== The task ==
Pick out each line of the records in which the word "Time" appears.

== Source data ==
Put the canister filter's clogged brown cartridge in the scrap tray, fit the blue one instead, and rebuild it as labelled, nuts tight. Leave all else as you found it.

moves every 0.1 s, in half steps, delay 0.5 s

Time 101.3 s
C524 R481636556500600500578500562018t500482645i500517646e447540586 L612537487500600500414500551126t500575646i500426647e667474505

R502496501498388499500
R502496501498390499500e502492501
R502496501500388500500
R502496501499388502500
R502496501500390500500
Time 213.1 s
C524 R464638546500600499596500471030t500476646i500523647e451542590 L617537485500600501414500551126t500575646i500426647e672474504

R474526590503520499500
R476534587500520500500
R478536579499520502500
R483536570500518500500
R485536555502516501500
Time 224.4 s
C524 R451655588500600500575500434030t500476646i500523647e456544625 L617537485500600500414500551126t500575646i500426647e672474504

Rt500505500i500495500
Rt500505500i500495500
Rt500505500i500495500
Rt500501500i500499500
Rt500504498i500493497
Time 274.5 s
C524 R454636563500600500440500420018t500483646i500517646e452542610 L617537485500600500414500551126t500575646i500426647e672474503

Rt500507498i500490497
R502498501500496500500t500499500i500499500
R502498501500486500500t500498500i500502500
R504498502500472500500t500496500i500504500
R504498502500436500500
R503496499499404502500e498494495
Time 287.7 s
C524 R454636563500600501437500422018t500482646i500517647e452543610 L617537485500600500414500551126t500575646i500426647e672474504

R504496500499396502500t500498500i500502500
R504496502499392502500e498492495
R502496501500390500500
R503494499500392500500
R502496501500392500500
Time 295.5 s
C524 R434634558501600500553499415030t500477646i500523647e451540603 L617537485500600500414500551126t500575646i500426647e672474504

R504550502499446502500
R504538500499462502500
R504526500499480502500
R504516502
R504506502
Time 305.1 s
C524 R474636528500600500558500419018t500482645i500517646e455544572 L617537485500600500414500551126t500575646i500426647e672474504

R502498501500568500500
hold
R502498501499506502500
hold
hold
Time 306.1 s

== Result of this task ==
Time 101.3 s
Time 213.1 s
Time 224.4 s
Time 274.5 s
Time 287.7 s
Time 295.5 s
Time 305.1 s
Time 306.1 s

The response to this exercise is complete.